Can StoreDot's flash battery be charged through USB? – Yes, using adaptive pinout of the USB port.

When will we see the device in the market? – It is expected to reach the market in late 2019.

Is the technology relevant for electric vehicles? – Yes. Flash battery technology may be adjusted to electric vehicles and other energy storage applications.

Is the technology well protected? – Not only the solution of StoreDot based on use of bio-organic compounds is unique, it is as well protected by patents with broad claims not allowing others to use similar technologies even using other small organic molecules. On the other hand, it is quite difficult to replicate our technology due to use of proprietary solutions in synthesis of the bio-organic materials we are using.

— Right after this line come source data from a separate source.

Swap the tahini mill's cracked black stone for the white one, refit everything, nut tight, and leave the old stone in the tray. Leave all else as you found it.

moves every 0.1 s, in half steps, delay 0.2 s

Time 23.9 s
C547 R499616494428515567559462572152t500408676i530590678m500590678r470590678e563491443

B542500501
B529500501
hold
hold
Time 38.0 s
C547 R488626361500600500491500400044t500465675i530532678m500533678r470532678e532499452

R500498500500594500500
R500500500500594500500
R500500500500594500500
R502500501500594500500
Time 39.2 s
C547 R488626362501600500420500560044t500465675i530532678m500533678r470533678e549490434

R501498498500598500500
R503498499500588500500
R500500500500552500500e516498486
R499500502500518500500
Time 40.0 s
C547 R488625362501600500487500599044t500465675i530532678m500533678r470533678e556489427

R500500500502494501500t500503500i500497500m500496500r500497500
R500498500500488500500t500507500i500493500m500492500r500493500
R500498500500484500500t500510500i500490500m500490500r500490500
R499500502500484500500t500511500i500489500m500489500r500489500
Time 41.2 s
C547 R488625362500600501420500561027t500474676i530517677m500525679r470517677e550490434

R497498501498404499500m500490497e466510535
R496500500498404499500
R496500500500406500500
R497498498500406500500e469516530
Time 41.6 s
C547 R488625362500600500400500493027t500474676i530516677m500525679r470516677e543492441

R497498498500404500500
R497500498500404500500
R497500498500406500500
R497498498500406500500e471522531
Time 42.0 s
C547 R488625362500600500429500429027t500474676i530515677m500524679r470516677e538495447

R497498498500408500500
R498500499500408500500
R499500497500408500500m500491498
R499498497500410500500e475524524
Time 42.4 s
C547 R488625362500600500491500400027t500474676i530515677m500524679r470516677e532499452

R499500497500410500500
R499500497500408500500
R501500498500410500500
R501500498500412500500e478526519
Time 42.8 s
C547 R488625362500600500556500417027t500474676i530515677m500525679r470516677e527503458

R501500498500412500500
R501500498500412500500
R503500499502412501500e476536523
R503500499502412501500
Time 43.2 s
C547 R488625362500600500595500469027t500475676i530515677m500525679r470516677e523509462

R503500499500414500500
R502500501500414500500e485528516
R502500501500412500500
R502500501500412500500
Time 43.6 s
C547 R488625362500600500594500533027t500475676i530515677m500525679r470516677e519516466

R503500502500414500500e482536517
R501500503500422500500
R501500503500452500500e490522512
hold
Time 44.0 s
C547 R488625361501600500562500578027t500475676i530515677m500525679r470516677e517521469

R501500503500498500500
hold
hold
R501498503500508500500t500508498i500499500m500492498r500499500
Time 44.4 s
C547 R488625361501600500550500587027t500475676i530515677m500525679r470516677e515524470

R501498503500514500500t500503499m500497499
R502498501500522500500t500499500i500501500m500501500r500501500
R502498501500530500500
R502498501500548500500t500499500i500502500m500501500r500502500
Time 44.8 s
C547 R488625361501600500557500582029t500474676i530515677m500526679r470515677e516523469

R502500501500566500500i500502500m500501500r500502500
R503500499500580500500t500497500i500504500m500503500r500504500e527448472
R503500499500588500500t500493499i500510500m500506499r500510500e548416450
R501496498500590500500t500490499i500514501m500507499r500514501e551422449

Is fast charging important? – The youtube video ( and its replicas got several million views in less than two weeks. The reaction to the demonstration of fast charging is very enthusiastic. The most frequent comment to the demo is “Shut up and take my money”. StoreDot is also getting many inquiries about the possibility of installing fast charging stations at publicly accessible points (cafes, public transportation, offices, etc.) Also, we have received inquiries from leading battery producers with inquiries about a possibility of cooperation in further development of the technology.

“Imagine your phone is charged while you're putting your jacket on before you leave the house!"